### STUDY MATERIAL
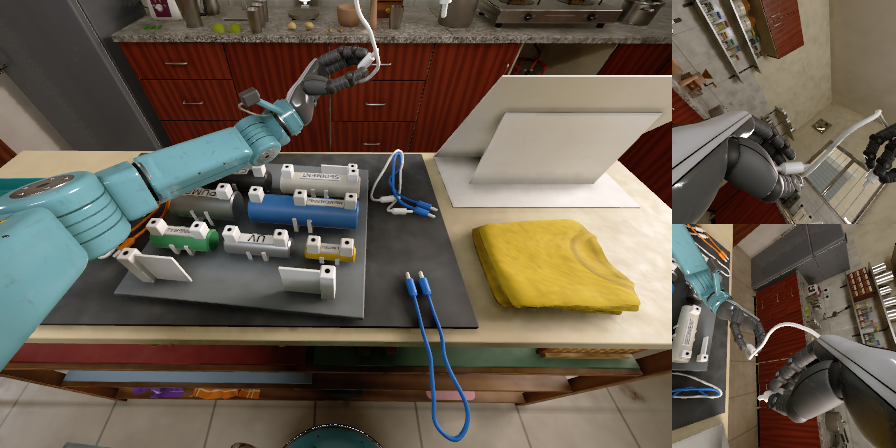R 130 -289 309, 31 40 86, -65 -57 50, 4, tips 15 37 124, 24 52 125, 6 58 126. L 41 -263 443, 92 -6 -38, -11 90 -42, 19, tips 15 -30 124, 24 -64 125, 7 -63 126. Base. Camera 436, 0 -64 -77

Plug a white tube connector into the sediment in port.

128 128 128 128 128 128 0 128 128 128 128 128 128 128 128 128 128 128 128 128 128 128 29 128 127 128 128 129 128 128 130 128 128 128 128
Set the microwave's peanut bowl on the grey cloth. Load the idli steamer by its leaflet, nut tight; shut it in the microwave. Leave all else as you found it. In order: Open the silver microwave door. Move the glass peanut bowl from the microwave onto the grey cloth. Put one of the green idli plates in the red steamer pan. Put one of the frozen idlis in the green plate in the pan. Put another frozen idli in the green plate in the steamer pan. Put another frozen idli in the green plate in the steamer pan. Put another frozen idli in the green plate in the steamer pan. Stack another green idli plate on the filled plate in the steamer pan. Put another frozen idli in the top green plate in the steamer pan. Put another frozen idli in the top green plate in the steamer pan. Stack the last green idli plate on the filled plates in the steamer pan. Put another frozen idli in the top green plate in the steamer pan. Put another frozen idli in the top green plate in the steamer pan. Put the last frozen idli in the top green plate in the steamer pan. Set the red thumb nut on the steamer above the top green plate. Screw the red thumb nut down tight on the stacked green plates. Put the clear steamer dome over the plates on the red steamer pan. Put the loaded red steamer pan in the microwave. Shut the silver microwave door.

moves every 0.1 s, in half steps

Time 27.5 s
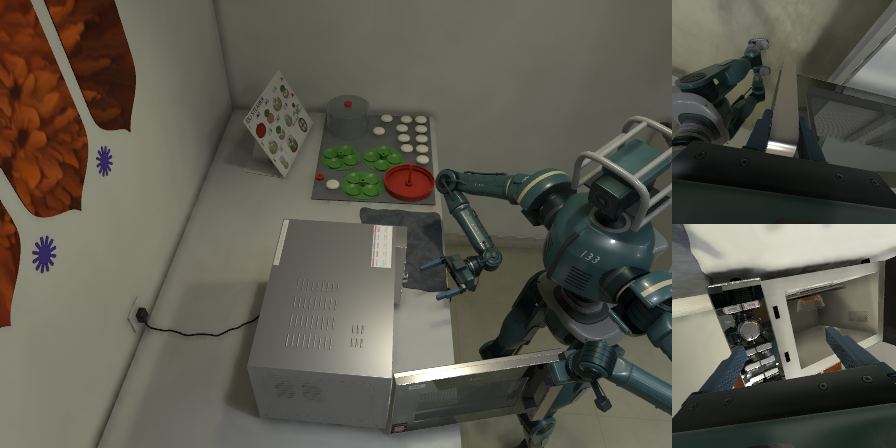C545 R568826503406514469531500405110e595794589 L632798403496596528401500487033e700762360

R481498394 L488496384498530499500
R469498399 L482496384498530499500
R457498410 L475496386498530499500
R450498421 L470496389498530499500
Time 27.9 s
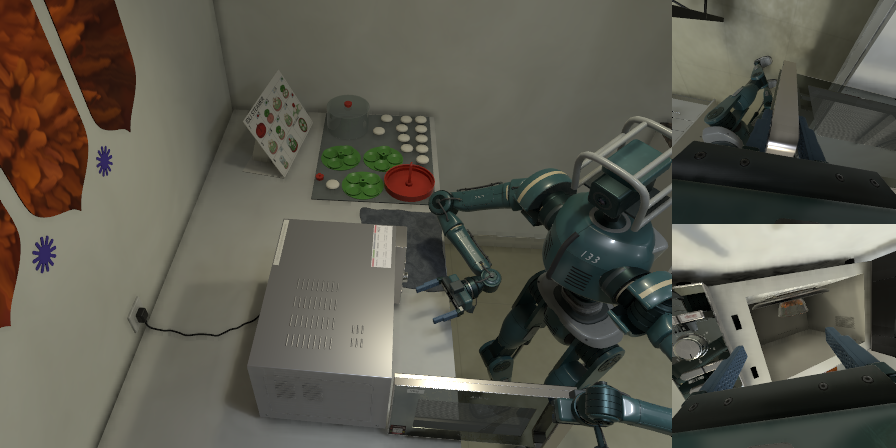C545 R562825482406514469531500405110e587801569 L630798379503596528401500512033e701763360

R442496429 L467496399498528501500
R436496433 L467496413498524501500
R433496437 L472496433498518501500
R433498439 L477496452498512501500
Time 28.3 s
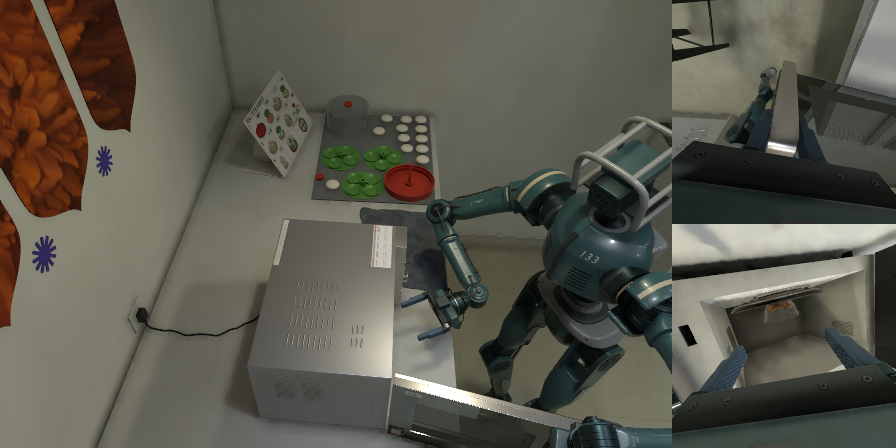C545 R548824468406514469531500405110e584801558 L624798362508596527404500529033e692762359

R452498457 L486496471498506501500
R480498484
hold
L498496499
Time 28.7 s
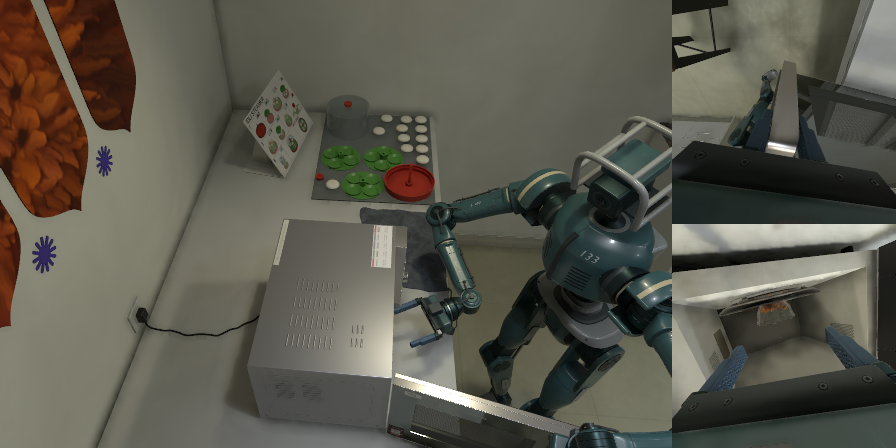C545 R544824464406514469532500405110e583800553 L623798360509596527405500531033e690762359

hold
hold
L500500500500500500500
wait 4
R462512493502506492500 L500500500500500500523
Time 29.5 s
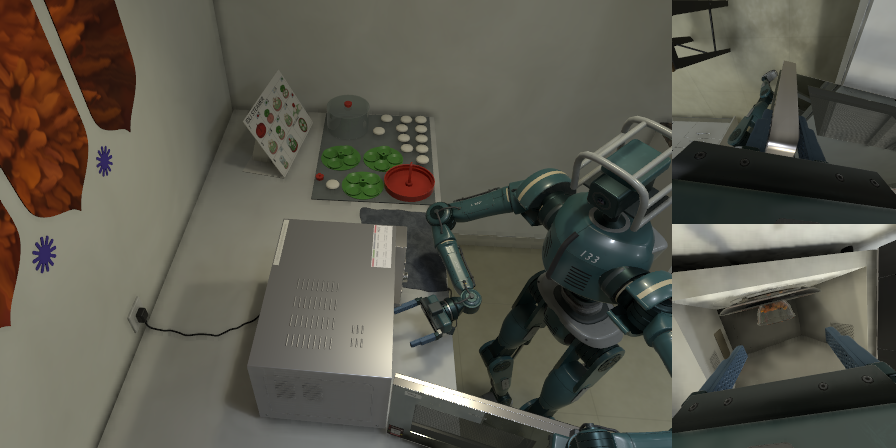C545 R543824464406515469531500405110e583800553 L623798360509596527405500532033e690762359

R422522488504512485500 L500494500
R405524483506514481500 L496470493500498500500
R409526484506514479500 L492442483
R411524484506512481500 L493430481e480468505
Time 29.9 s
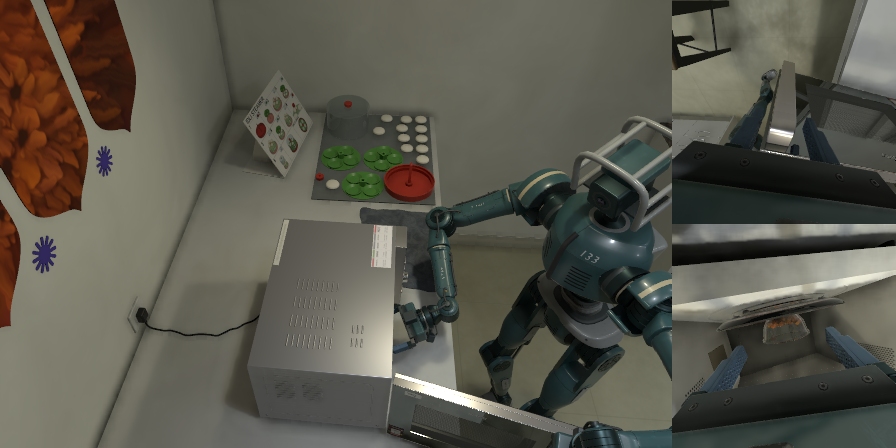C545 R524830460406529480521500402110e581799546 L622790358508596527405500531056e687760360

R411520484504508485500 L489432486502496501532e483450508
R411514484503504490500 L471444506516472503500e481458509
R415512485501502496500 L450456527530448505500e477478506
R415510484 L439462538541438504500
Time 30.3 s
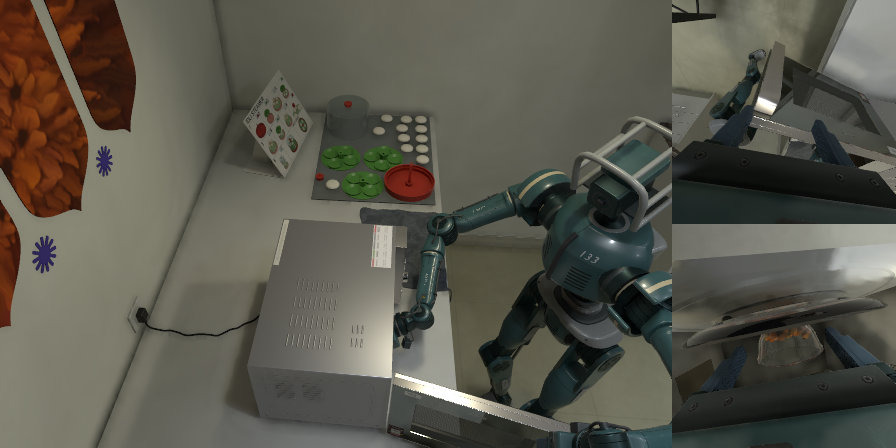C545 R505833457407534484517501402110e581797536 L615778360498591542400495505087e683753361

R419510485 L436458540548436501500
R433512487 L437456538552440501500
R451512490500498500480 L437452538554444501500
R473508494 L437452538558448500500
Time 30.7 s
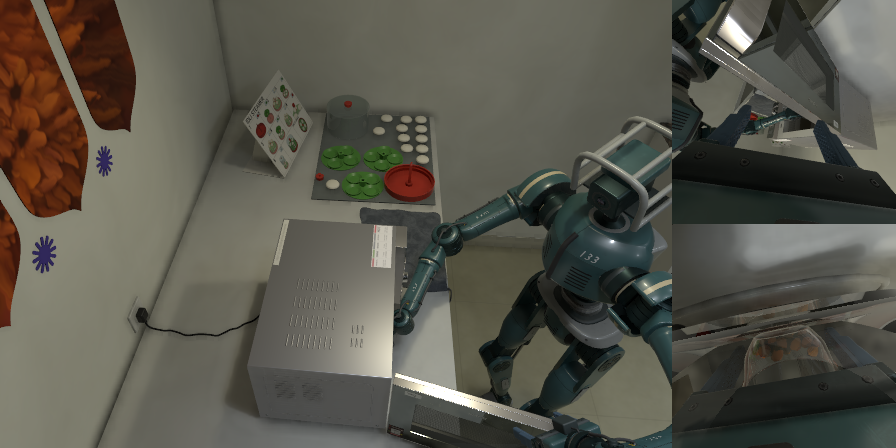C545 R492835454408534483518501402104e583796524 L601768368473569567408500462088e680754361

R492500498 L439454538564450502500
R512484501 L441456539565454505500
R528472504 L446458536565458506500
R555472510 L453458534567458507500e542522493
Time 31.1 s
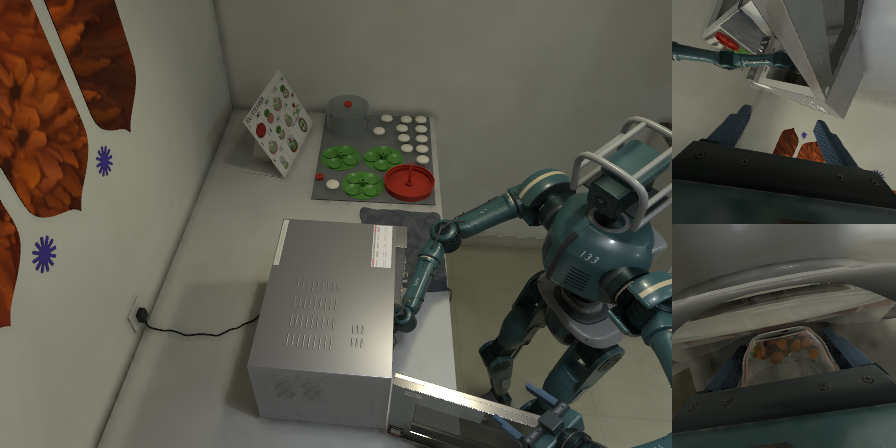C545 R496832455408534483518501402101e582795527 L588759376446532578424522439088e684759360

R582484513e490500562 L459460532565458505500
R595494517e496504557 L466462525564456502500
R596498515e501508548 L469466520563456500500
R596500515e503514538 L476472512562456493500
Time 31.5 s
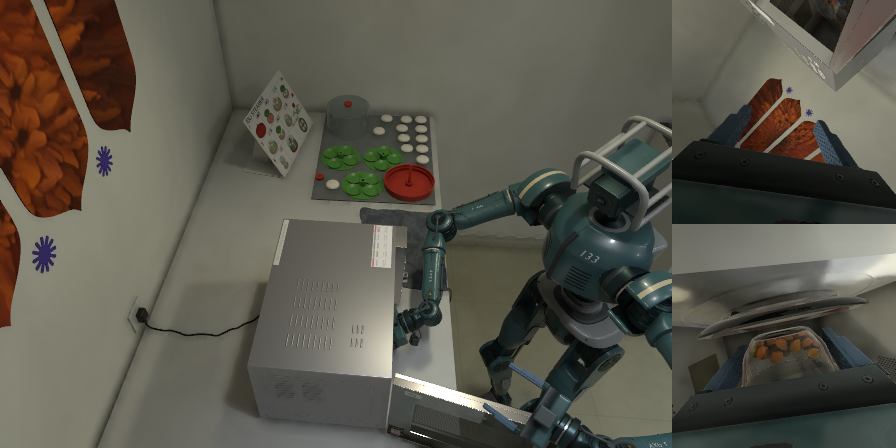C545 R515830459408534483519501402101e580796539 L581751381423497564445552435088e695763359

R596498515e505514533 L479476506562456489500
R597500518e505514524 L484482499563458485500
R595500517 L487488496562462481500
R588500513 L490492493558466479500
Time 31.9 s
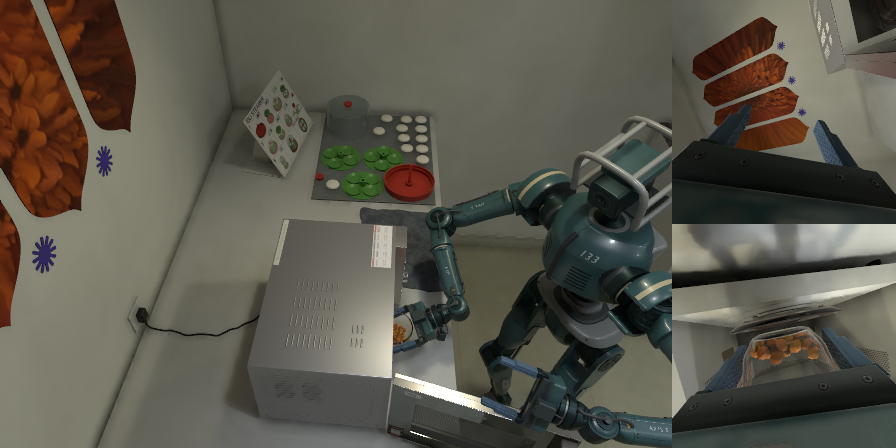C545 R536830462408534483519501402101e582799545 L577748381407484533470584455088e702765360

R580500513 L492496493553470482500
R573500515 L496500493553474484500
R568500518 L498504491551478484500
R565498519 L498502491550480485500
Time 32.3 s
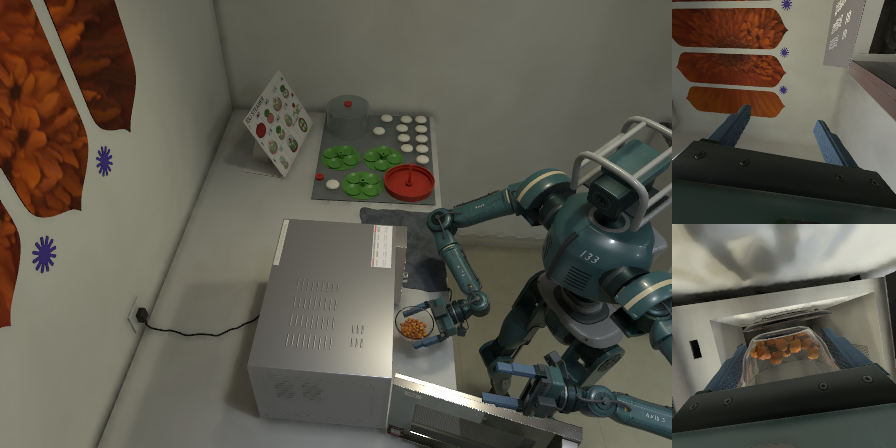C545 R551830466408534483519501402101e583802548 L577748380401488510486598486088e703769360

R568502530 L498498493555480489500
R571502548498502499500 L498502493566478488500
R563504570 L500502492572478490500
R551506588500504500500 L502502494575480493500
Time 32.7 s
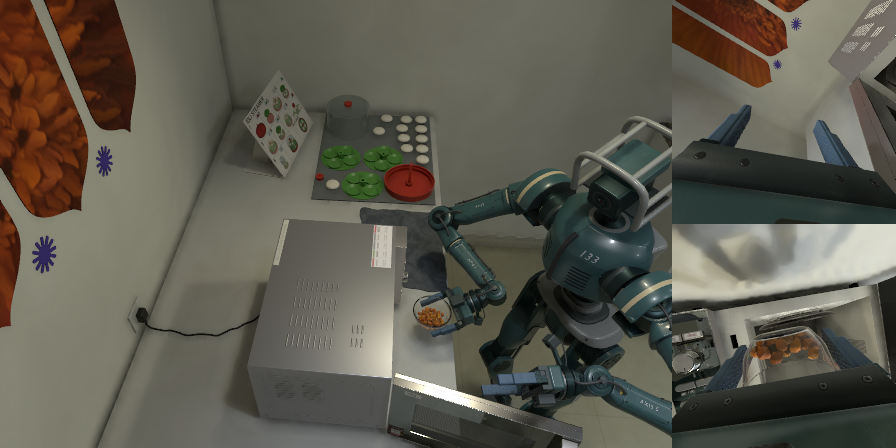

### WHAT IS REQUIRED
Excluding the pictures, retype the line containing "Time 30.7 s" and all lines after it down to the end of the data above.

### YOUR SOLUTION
Time 30.7 s
C545 R492835454408534483518501402104e583796524 L601768368473569567408500462088e680754361

R492500498 L439454538564450502500
R512484501 L441456539565454505500
R528472504 L446458536565458506500
R555472510 L453458534567458507500e542522493
Time 31.1 s
C545 R496832455408534483518501402101e582795527 L588759376446532578424522439088e684759360

R582484513e490500562 L459460532565458505500
R595494517e496504557 L466462525564456502500
R596498515e501508548 L469466520563456500500
R596500515e503514538 L476472512562456493500
Time 31.5 s
C545 R515830459408534483519501402101e580796539 L581751381423497564445552435088e695763359

R596498515e505514533 L479476506562456489500
R597500518e505514524 L484482499563458485500
R595500517 L487488496562462481500
R588500513 L490492493558466479500
Time 31.9 s
C545 R536830462408534483519501402101e582799545 L577748381407484533470584455088e702765360

R580500513 L492496493553470482500
R573500515 L496500493553474484500
R568500518 L498504491551478484500
R565498519 L498502491550480485500
Time 32.3 s
C545 R551830466408534483519501402101e583802548 L577748380401488510486598486088e703769360

R568502530 L498498493555480489500
R571502548498502499500 L498502493566478488500
R563504570 L500502492572478490500
R551506588500504500500 L502502494575480493500
Time 32.7 s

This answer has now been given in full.